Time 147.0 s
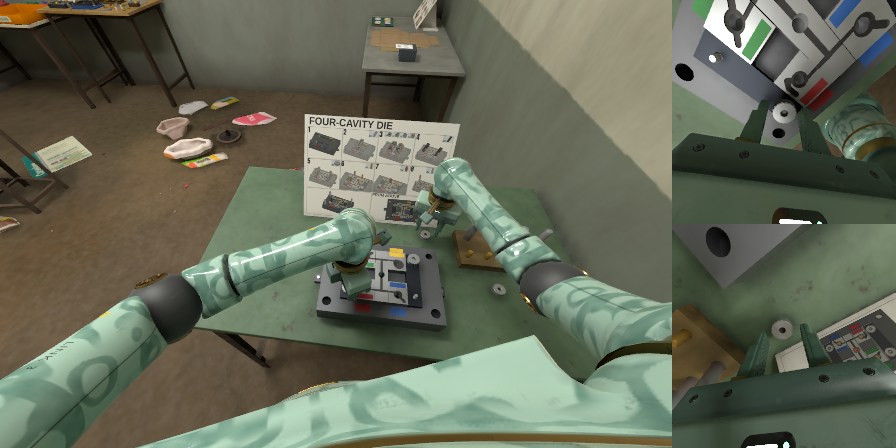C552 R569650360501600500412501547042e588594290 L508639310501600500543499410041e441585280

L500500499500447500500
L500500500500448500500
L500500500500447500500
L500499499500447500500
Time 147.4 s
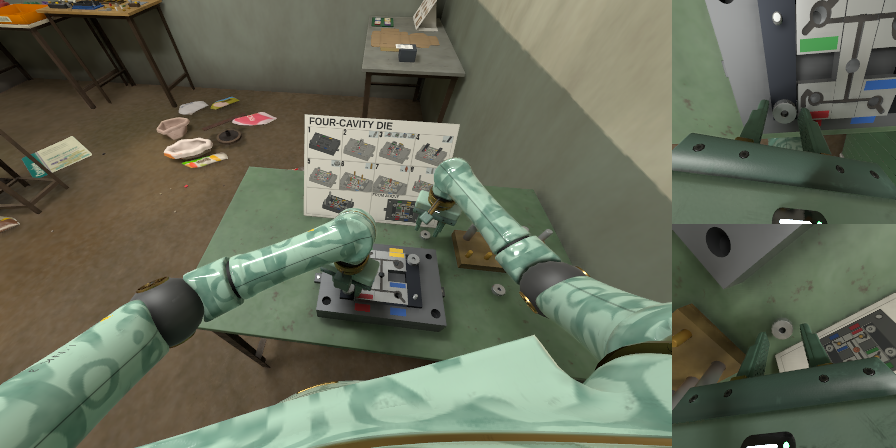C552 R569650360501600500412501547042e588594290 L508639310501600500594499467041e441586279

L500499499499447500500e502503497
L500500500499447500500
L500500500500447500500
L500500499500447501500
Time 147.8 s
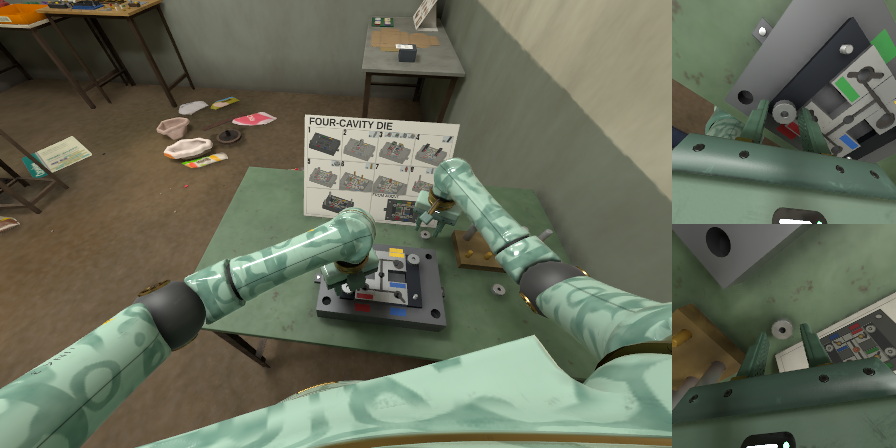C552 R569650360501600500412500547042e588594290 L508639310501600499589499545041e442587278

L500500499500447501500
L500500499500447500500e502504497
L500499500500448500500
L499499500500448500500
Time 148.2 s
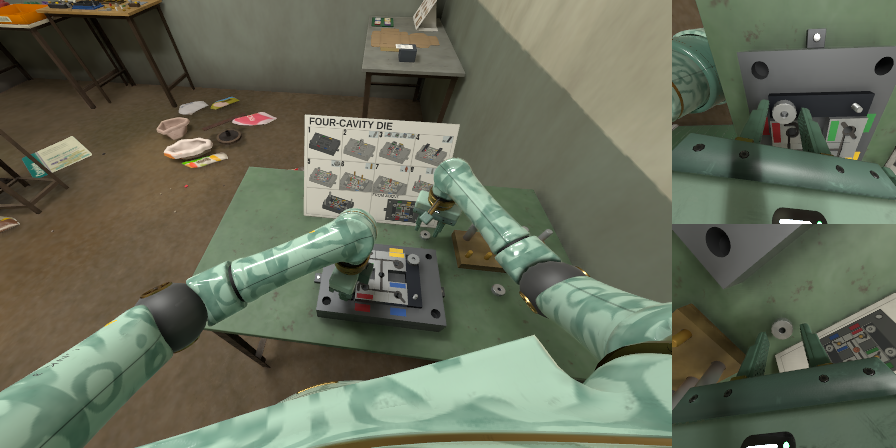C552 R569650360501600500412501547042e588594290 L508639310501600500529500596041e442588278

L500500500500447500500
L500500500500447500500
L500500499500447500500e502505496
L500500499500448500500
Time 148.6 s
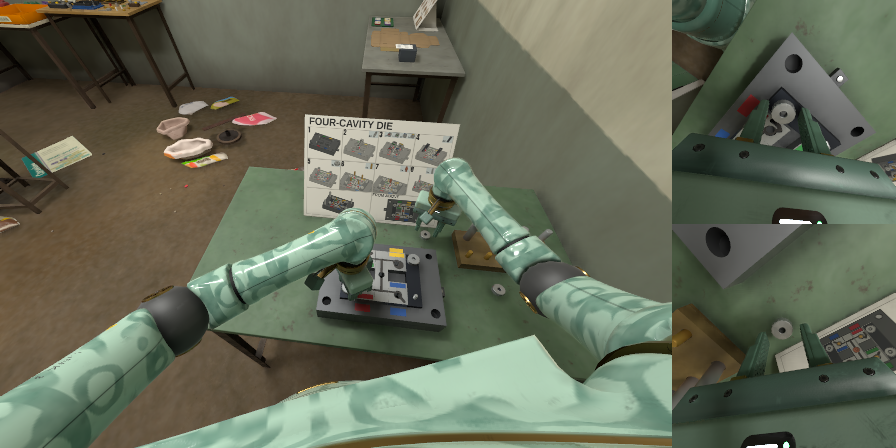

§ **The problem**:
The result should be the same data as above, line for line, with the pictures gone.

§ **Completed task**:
Time 147.0 s
C552 R569650360501600500412501547042e588594290 L508639310501600500543499410041e441585280

L500500499500447500500
L500500500500448500500
L500500500500447500500
L500499499500447500500
Time 147.4 s
C552 R569650360501600500412501547042e588594290 L508639310501600500594499467041e441586279

L500499499499447500500e502503497
L500500500499447500500
L500500500500447500500
L500500499500447501500
Time 147.8 s
C552 R569650360501600500412500547042e588594290 L508639310501600499589499545041e442587278

L500500499500447501500
L500500499500447500500e502504497
L500499500500448500500
L499499500500448500500
Time 148.2 s
C552 R569650360501600500412501547042e588594290 L508639310501600500529500596041e442588278

L500500500500447500500
L500500500500447500500
L500500499500447500500e502505496
L500500499500448500500
Time 148.6 s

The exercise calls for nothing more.